Sea como fuere, este inusual ejercicio de mitomanía rebosa originalidad, comicidad, emparentándose con La Rosa Púrpura de El Cairo en más de un sentido. No obstante, de su elegante fotografía, de sus jazzísticos acordes, de su innegable encanto emana una cuestión: ¿sabrá Allen que él mismo se constituye en personaje indispensable para entender otra imponente urbe? ¿Será consciente de que a la vuelta de unos años pasearemos melancólicos por Nueva York fantaseando con volver atrás en el tiempo para conversar con aquel inolvidable tipo de gafas de pasta, cabello desaliñado y voraz locuacidad?

¿Cualquier tiempo pasado siempre fue mejor? Esta es la pregunta que nos plantea este director.
El Paris de hoy en día, que un principio se nos presenta, como si de un vídeo de una agencia de viajes se tratara, al sonar las doce se transforma en el Paris intelectual y bohemio de los años veinte, donde conviven músicos, escritores, pintores y toreros de renombre.

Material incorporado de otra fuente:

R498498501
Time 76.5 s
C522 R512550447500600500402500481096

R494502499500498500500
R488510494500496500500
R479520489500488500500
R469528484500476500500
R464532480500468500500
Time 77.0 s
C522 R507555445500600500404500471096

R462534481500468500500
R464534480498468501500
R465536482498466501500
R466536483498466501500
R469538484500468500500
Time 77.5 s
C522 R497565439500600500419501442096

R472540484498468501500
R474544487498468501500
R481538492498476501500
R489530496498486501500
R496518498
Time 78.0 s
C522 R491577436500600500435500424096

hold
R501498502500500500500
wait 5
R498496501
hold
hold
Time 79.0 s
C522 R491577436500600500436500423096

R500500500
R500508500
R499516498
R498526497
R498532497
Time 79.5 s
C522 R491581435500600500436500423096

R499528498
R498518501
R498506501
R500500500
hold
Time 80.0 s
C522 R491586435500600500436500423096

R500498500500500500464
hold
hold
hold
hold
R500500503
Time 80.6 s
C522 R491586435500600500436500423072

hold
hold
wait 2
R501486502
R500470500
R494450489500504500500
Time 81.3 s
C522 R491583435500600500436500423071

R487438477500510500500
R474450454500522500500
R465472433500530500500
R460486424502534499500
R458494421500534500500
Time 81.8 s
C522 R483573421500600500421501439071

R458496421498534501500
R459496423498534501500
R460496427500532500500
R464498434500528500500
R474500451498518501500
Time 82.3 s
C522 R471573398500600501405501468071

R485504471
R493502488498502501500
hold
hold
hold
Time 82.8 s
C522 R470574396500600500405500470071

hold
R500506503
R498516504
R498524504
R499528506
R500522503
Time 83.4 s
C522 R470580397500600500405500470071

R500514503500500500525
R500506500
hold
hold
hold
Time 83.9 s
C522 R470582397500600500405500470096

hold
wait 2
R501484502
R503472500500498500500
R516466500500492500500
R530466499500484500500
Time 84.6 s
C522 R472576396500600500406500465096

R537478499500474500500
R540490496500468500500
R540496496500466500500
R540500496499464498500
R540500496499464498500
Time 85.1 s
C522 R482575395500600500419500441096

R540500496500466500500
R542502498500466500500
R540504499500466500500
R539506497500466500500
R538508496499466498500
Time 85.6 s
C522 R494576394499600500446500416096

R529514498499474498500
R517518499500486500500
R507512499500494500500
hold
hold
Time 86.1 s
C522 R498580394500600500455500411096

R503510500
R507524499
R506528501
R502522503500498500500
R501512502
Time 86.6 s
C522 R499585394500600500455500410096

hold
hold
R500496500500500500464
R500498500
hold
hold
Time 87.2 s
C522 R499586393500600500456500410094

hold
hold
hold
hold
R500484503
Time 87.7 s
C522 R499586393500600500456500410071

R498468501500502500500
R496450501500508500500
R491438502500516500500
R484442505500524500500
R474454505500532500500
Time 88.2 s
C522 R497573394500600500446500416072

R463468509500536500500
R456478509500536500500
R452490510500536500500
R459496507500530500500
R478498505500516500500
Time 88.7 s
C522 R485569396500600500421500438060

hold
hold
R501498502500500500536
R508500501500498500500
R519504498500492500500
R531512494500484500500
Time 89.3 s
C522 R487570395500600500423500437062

Se ha de tener un poco de cultura, para reconocer personajes y situaciones.
Todo ocurre ante la mirada asombrada y atónita, de Gil, papel que interpreta Owen Wilson, a quien le ha correspondido el ejercer de álter ego de Woody Allen, aportando la bis cómica, y las frases más agudas del guión.
Un guión con un sentido del humor inteligente, que una vez más carga contra el conservadurismo y la pedantería, como ya nos tiene acostumbrados este incansable director, que nunca falta a su cita anual.
En cuanto a las actrices me quedo con Marion Cotillard, actriz que cada vez me fascina más, que aquí interpreta a Adriana, una chica de principios de siglo, libre, alegre y amante, de la cual se enamora el protagonista y que también sueña con tiempos pasados.
Otro de los meritos de los largometrajes de Woody Allen, suele ser su banda sonora, como siempre muy conseguida, y sin salirse del ritmo de la trama.
¿Cualquier largometraje anterior de Woody Allen, fue mejor? Puede que sí, pero ahora se estrena este, y este es el que debemos disfrutar.